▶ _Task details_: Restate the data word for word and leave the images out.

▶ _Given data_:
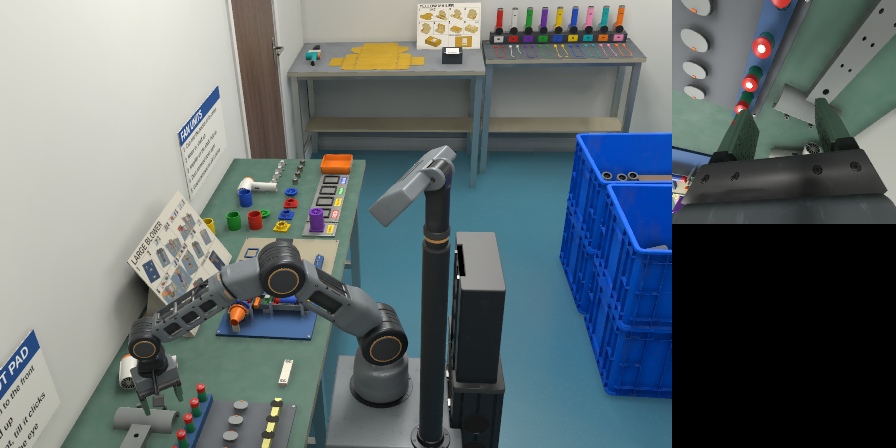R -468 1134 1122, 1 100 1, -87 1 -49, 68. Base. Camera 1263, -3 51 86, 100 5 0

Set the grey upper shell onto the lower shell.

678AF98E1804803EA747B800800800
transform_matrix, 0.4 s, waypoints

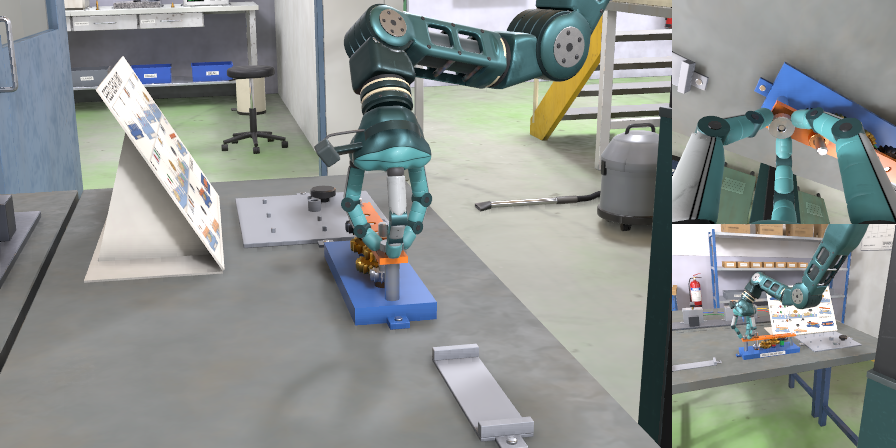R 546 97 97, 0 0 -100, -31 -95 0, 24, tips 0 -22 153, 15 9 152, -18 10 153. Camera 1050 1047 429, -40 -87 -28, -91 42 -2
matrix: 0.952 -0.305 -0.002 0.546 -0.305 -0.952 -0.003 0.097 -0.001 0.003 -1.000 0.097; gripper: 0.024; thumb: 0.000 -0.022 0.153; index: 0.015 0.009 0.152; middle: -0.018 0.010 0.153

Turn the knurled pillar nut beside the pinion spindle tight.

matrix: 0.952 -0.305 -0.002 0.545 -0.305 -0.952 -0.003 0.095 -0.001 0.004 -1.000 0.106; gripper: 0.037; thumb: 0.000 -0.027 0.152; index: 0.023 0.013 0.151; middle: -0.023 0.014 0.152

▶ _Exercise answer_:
R -468 1134 1122, 1 100 1, -87 1 -49, 68. Base. Camera 1263, -3 51 86, 100 5 0

Set the grey upper shell onto the lower shell.

678AF98E1804803EA747B800800800
transform_matrix, 0.4 s, waypoints

R 546 97 97, 0 0 -100, -31 -95 0, 24, tips 0 -22 153, 15 9 152, -18 10 153. Camera 1050 1047 429, -40 -87 -28, -91 42 -2
matrix: 0.952 -0.305 -0.002 0.546 -0.305 -0.952 -0.003 0.097 -0.001 0.003 -1.000 0.097; gripper: 0.024; thumb: 0.000 -0.022 0.153; index: 0.015 0.009 0.152; middle: -0.018 0.010 0.153

Turn the knurled pillar nut beside the pinion spindle tight.

matrix: 0.952 -0.305 -0.002 0.545 -0.305 -0.952 -0.003 0.095 -0.001 0.004 -1.000 0.106; gripper: 0.037; thumb: 0.000 -0.027 0.152; index: 0.023 0.013 0.151; middle: -0.023 0.014 0.152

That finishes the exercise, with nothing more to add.